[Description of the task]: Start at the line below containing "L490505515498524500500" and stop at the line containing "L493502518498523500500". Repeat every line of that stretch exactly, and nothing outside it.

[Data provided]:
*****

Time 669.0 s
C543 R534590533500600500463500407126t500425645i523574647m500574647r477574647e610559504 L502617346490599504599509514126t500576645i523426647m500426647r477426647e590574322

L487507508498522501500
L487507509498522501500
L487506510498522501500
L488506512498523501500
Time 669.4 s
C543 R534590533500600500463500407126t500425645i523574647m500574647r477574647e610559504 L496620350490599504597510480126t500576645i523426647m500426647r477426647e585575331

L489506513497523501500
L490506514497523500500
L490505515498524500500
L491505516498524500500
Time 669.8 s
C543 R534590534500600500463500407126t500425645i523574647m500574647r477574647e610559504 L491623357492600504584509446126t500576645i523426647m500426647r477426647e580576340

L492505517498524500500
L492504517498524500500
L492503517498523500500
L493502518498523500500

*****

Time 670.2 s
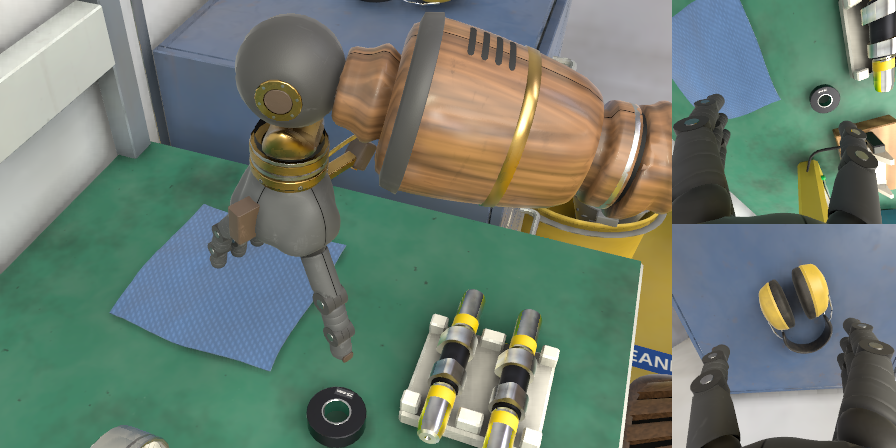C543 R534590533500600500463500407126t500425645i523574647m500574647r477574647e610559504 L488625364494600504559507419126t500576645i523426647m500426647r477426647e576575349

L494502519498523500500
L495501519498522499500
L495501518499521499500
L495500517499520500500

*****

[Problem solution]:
L490505515498524500500
L491505516498524500500
Time 669.8 s
C543 R534590534500600500463500407126t500425645i523574647m500574647r477574647e610559504 L491623357492600504584509446126t500576645i523426647m500426647r477426647e580576340

L492505517498524500500
L492504517498524500500
L492503517498523500500
L493502518498523500500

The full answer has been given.